Unlike these first two, the Brooklyn Bridge is first and foremost a technical triumph, hatched from the mind of a father and son. The father did not live to see the bridge built. The son, for a variety of reasons, suffered so much from the physical and mental demands of the job that he might qualify as the "mad" bridgebuilder in the minds of many. McCollough offers extensive detail of the people, the politics, and the history. The science and engineering is a lot harder to follow, unless you have the mathematical and analytical rigor to follow along. Perhaps some more charts and figures would have helped.

This is a long, hard read. The bridge was a longer, harder act. At times I felt like I was going to take as long to read the book as it took to build the bridge.

Rating: 5 stars
Summary: Masterful tribute to visionaries.
Review: Although finished over a hundred years ago, Mr. McCullough reminds us not to take the Brooklyn Bridge for granted. By interweaving hundreds of key participants and placing the events in the context of their times, Mr. McCullough reveals how hard it was to build, but how a determined few persevered. In fact, with all of the political opposition and in-fighting, it's a miracle that it did get finished during the height of the "Gilded Age." Mr.
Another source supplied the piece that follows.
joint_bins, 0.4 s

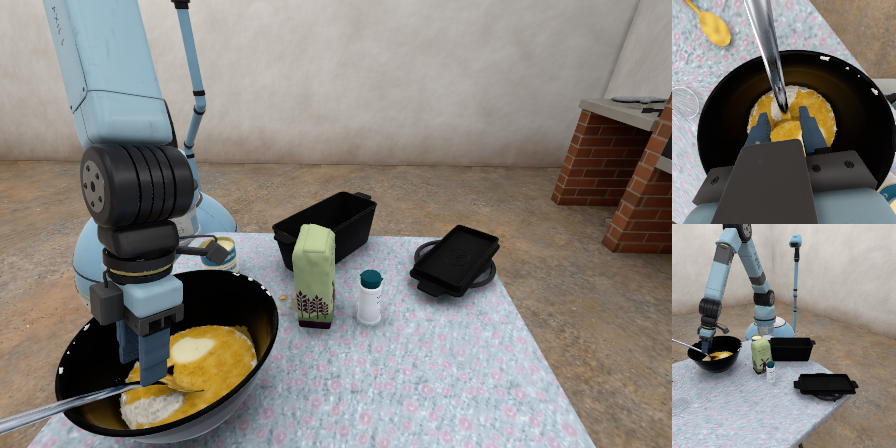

McCullough accomplishes one of the historian's hardest tasks by explaining why something we take for granted should be important to us living a century later; in other words he puts the struggle for the bridge in its proper backdrop with all of the colorful charactors who either contributed to or tried to prevent the bridge's construction. I have never been to the Brooklyn Bridge, but after reading this book, I plan on seeing it soon. Although the Bridge's story is unique to its turbulent time, it does transcend that context by celebrating the will and genius of men and women who know they are right. The story is universal in its testimony to the importance of following your beliefs. Washington Roebling and his wife Emily stand as true heroes who are still making a difference. Mr. McCullough is one of our best historians, as this book so ably proves. Highly recommended.

Rating: 5 stars
Summary: I Never Thought This Bridge Would Be Built !!!
Review: As a native New Yorker and having walked over the Brooklyn Bridge many times, I still wasn't sure if Roebling would be able to do it ! Mr. McCullough takes you right to 19th century New York and makes you realize what a struggle the building of this landmark actually was. I appreciate my engineer buds more now than ever. This is a testament to the human spirit over adversity. An amazing book that chronicles all the forces that came together to build a bridge : political, financial, technical, and spiritual.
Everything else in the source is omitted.